Commissioners, I am ashamed of your choices. The fact that you choose to abandon the homeless as a first course of action, without considering shifting re-election "slush" money is appalling. At the end of the day, each of you has to live with yourselves as you lay your heads down in your comfortable beds and answer to your God. Good luck with that.

LYNN ASHTON

Where did county get extra money?

I hear the county mayor say the county has fallen on tough times and needs Chattanooga to help them fund their county Health Department obligations.

The newspaper reported Hamilton County has a saving account containing $85 million. Is it true that $32 million was accumulated during the last four years? We have been in economic recession, right? Where did the $32 million come from? I would really like to know if that last county tax hike was really, really necessary.

I am not sure what I am getting from my county taxes, so what's the reason for reducing Health Department services to the city residents?

Forget annexation; can we secede from the county?

VIRGINIA McMAHAN

Hixson

Good riddance to tax agreement

The Chattanooga sales tax "bondage" agreement is apparently ending.

I can't understand what possessed the city to sign such a ridiculous agreement in the first place.

Indeed, why did the county commissioners insist on renewing an agreement that discriminates against more than half of the citizens of Hamilton County?

What was the logic behind expecting Collegedale, Lakesite and Soddy-Daisy to contribute nothing?

East Ridge, Red Bank, Lookout Mountain and Signal Mountain (all together) have been giving a few thousand to fund countywide agencies, while Chattanooga has contributed way over $10 million a year.

I can't conceive of why anybody expected that to fly for another 45 years!

I went online and looked at Chattanooga's past budgets. Looks like I (and other Chattanooga taxpayers) also supported many of the same agencies through property-tax dollars. I am fed up with double taxation, so strike a match and flame the sales tax agreement.

WILLIAM MILLER

Double taxation not a good deal

Why exactly are the county commissioners slicing and dicing the Health Department and throwing away almost $3 million for the Homeless Health Care Clinic?

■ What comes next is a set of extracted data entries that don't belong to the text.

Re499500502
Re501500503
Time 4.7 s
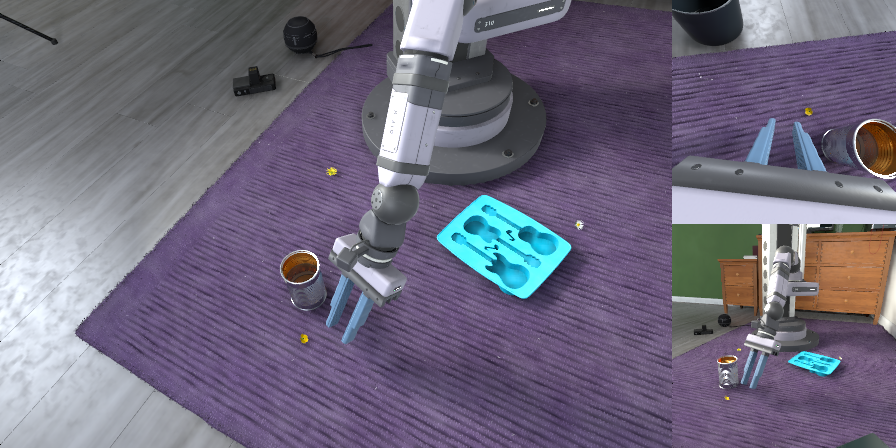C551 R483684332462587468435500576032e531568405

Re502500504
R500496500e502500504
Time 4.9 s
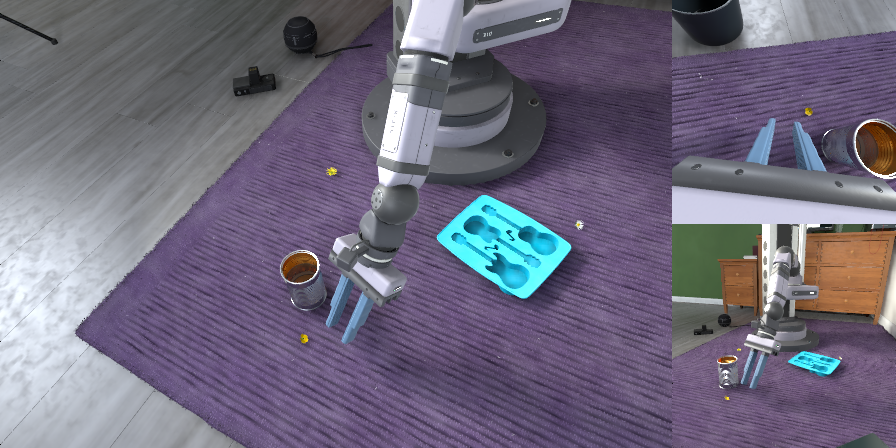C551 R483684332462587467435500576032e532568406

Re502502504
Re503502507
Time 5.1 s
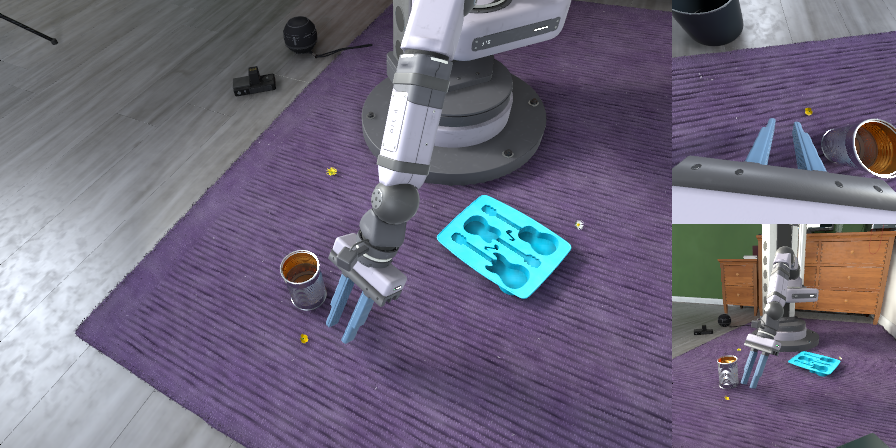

I never thought I'd see the day when the health care or city taxpayers would be threatened by their own county commissioners. I thought they took an oath to represent all the citizens of Hamilton County.

As long as I live in Hamilton County and pay county taxes, I am a Hamilton County resident!

Please tell me why you expect Chattanooga to pay you $10.5 million in sales tax and add $4 million more in Chattanooga property taxes to fund the same agencies twice.

If every other city and the unincorporated areas were taxed twice for the countywide Health Department, I might not think so ill of this matter.

By the way, have you forgotten there are four Health Department branches and three are located in the hinterlands? Am I paying twice for all four branches?